Allen was the sixth-best shooting guard in the NBA last season in True Shooting Percentage at 60.1%. He was 16th at his position in PER. His willingness to sacrifice was the key to making the Big Three work three years ago. As time winds on and as he plays more and more seasons with the Celtics, Allen's legacy is going to be remembered almost exclusively for his years as a support player in Boston rather than as a star in Milwaukee or Seattle.

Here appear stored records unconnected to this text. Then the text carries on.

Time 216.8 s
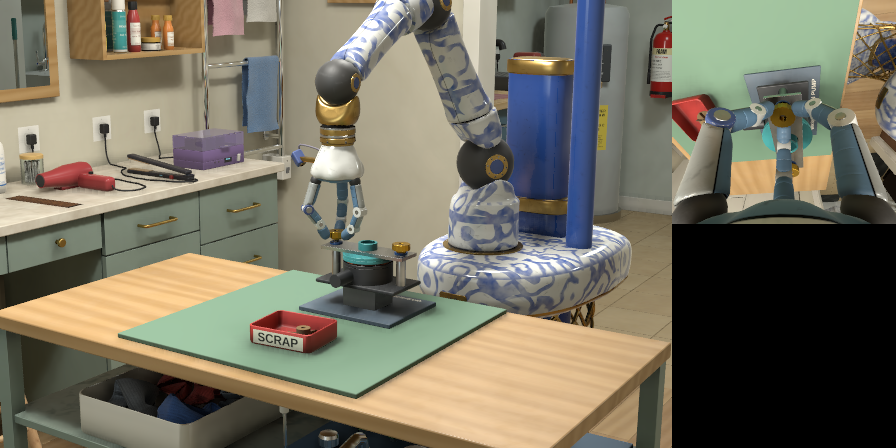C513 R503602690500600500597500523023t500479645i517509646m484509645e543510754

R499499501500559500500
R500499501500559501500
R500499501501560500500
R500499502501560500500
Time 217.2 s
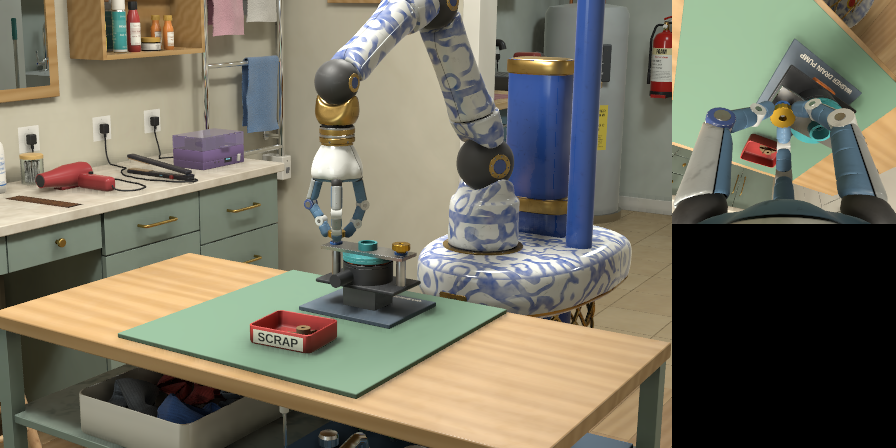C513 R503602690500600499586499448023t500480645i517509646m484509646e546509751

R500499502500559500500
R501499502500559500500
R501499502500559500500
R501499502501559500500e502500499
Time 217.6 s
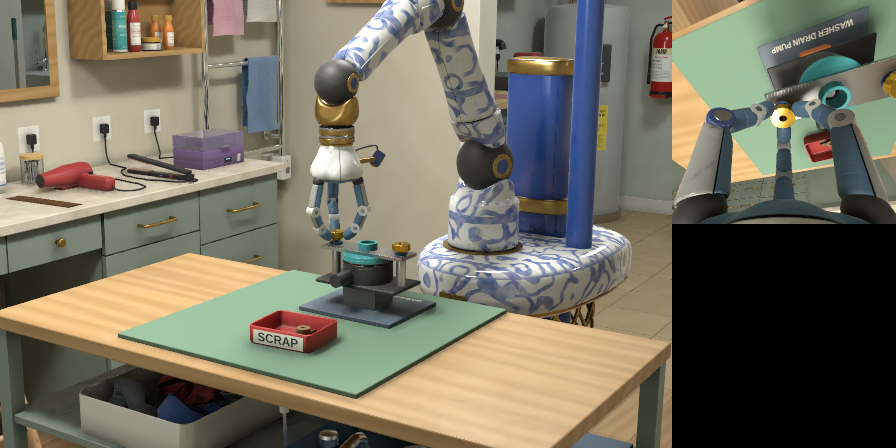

He's made the kind of transition from star to support piece that very few players have the character and discipline to make. Going from being the star on a team to just another role player (as good as he is at that role) is one of the most difficult switches to make, as Allen Iverson, Shaquille O'Neal and Tracy McGrady can attest. When people wonder why the Celtics committed $20 million this summer to more years of an aging guard's career, it's because replacing him is a lot more difficult than swapping names on a roster sheet.


Pierce, like Allen, inked a generous extension this summer (Pierce's was of course longer and richer), but he is going to have to be the key ambassador that turns the Big Three's team over to Rondo over the next few years. While most generally accept that Rondo is the team's best player out on the court, he is by no means the team's leader in the locker room. He has yet to experience what it is like to have all eyes looking to him for leadership, and his failed bid to make Team USA this summer might have rocked his confidence a bit. Pierce is the face of this generation of Celtics basketball, and he probably has another year or so in that role, but if he wants the club to continue to prosper after his retirement, it would behoove him to take Rondo under his wing and show him all of the sides of stardom in the NBA that have nothing to do with on-the-court basketball. 


This year, Garnett is the third highest-paid player in the NBA. He was a 14-and-7 power forward last season and he recorded his lowest PER in thirteen years. Despite his salary, he is a player in decline and he simply cannot will his body to do the things he wants it to do anymore. That means, then, that his basketball brain has to become that much more effective a weapon this season. Garnett's brain is one of the sharpest in the NBA, he sees angles and rotations intuitively that players spend entire careers trying to pick up. He's got to use that intelligence to put himself in better positions for rebounds. He needs to use his smarts to adjust his offensive game to not having his trademark explosiveness to rely on. He's in decline but if he wants it he still has several more years ahead of him as a wily NBA vet. But, he's got to start relying more on his mind than on his body from here on out.


While Perkins is out, one of the O'Neal's is going to have to start for this team. While most figure that Shaq is the more logical choice, it says here that Jermaine eases into the spot a lot smoother. Shaq requires a lot more adjusting from everybody else than Jermaine does because he's bigger, slower and has more offensive talent left in the tank (with an outsized ego to match). If Perkins was going to be out for the whole season, then perhaps making all of those adjustments would be worth it, but seeing as how this is just a two-to-three month temp job, Jermaine is a smarter fit. Plus, playing against reserve bigs might just allow Shaq to look dominant again for stretches, and this bench could use that kind of offensive firepower from the reserve unit. When the time comes, though, Perkins will return as one of the most underrated centres in all of basketball.